このブータンの行動がこれまでのイスラム商人独占市場に風穴を空けたような形になり、コーヒーにより莫大な利益をあげていたイスラム社会の貿易が少しずつ終焉へと向かっていくこととなる。
今日、中南米でのコーヒー栽培が盛んだが、それを広めたのは18世紀前半にフランス海軍に所属していた、将校ド・クリューだといわれている。
彼は、航海中、自分の飲み水を注いでまでコーヒーの苗木を守り、無事フランス領マルチニーク島に運んだという逸話が残っている。これがやがて中南米へと広がっていった。

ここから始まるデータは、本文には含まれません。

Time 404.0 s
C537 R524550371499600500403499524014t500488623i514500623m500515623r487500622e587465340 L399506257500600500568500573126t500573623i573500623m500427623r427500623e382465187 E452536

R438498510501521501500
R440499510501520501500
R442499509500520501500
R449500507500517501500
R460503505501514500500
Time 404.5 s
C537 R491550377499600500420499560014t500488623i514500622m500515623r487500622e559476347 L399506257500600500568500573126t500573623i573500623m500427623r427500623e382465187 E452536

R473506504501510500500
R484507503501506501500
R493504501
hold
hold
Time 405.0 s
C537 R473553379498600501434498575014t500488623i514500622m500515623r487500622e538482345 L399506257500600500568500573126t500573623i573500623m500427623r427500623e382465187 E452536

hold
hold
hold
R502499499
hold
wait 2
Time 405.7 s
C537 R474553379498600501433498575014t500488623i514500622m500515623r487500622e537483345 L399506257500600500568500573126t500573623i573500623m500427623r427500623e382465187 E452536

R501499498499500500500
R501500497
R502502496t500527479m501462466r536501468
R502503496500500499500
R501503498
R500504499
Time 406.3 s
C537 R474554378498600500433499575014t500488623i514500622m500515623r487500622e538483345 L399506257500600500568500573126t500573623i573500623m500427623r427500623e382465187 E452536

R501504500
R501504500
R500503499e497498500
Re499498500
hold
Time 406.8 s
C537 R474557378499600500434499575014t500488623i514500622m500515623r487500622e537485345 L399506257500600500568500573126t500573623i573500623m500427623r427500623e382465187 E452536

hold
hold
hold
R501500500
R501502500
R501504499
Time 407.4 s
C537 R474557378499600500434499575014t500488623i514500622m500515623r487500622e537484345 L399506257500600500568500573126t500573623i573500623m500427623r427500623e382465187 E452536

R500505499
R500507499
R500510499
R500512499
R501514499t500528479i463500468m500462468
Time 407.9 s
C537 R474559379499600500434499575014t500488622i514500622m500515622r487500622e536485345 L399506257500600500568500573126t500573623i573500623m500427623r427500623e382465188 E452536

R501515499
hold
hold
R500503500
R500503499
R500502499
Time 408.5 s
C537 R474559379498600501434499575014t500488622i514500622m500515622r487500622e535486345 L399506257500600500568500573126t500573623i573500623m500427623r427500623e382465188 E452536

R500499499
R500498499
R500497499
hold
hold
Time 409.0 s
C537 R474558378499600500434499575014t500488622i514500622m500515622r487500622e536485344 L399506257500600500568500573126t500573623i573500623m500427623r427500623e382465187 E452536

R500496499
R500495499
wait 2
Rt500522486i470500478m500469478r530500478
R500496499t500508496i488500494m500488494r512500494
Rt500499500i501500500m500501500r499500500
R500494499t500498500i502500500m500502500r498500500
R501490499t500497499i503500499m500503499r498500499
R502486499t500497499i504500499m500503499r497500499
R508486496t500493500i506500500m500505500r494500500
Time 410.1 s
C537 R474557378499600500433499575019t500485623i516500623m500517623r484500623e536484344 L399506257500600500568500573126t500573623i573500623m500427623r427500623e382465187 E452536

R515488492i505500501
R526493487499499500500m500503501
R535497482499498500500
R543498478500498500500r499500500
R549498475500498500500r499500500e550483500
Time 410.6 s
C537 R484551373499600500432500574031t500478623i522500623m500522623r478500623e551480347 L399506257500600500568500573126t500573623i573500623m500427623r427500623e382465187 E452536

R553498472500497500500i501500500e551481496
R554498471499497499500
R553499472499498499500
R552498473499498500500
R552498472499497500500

このように、コーヒーの広まりと同時に、コーヒーの栽培も世界各地へ拡大していった。
地中海貿易によって、早くからイスラム圏と交易を行なっていたイタリア。一説によれば、ヨーロッパ最初のカフェは、ヴェネツィアで誕生したといわれています(1645年)。17〜18世紀半ばにかけて各地にカフェが登場しますが、そのなかには現在まで続いているものも。カフェ史として特筆すべきは、カフェはイタリアでカウンターを備えた「バール」の形態に徐々に変わっていったことです。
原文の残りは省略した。